El cierre de la Quincena Musical de San Sebastián marca el fin de los festivales de verano españoles y abre el camino al inicio de las nuevas temporadas sinfónica y operística en todo el país. El tramo final del prestigioso ciclo donostiarra se convierte en una intensa traca en la que conviven la danza con la música de cámara al más alto nivel y ambiciosos proyectos sinfónico-corales.

Los ballets de Monte-Carlo se hallan inmersos, a lo largo de este año, en un homenaje a los míticos Ballets Rusos de Diaghilev, compañía que, a principios del siglo XX, revolucionó la historia de la danza a través de una ruptura modernizadora que sentó las bases para la evolución del género en la búsqueda y la implicación en el mismo de otras disciplinas artísticas. Éste fue el argumento con el que regresaron a la Quincena.

La compañía que dirige Jean-Christophe Maillot ha optado por un acercamiento con una visión un tanto arqueológica de obras tan célebres como «La consagración de la primavera» con música de Igor Stravinski o «Scheherezade» con música de Nikolai Rimski-Korsakov. Quizás en esa búsqueda pretendidamente purista resida el mayor lastre de estas versiones que, por ello, pierden ese espíritu de modernidad y atrevimiento que caracterizó a los Ballets Rusos, envuelto todo ello en un desarrollo coreográfico demasiado académico y encorsetado, en una estética que pincha por su voluntarista recreación de una estética que quedó un tanto atrás.

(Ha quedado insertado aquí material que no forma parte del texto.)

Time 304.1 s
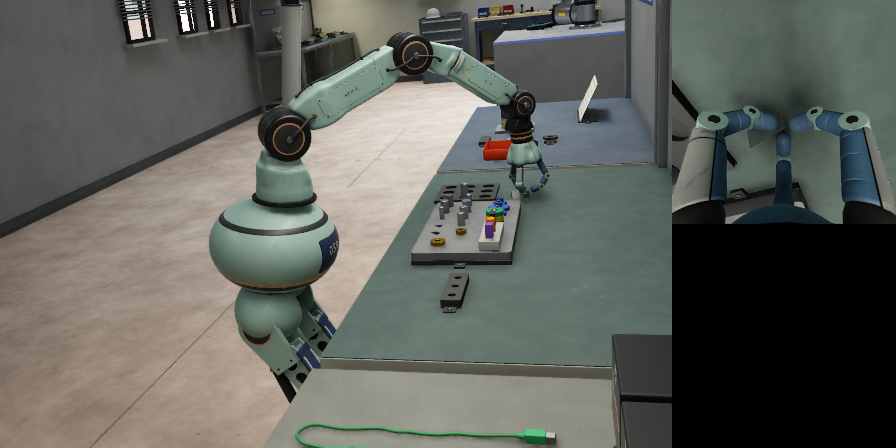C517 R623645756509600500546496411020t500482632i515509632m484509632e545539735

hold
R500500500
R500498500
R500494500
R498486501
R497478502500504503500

Como contrapunto, un sensacional recital de lied en el teatro Victoria Eugenia marcó el nivel habitual de gran calidad del ciclo. La mezzosoprano Angelika Kirchschlager y el tenor Ian Bostridge, acompañados al piano por Julius Drake, se sumergieron en el apasionante mundo de los «Spanisches liederbuch» de Hugo Wolf. Este libro de canciones españolas recoge una nutrida selección poética de nuestro país de temática religiosa y profana en una sabia gradación expresiva que Kirchschlager y Bostridge desarrollaron de forma impecable. Ambos son dos cantantes de referencia en la actualidad y su capacidad se deja ver en este ciclo liedierístico erizado de dificultades de expresión y matices, sorteables únicamente por intérpretes de fuste que entienden el canto desde una perspectiva sobria, ajena al alarde vacuo. Además tienen el aliciente de contar con un pianista de muchos quilates como es Julius Drake. Entre los tres cincelaron una velada hermosa, en la que brilló con fuerza el genio creativo de Wolf, uno de los liederistas más relevantes de la segunda mitad del siglo XIX.

El punto final a la Quincena donostiarra la pusieron la Sinfónica de Euskadi y la Coral «Andra Mari», que sacaron adelante un monográfico Rachmaninov, y la Orquesta del Capitolio de Toulouse y el «Orfeón Donostiarra», con el acompañamiento de lujo de la contralto Ewa Podles, dirigidos por Tugan Sokhiev, el festival con «Alexander Nevsky» de Prokofiev y la «Quinta Sinfonía» de Tchaikovski.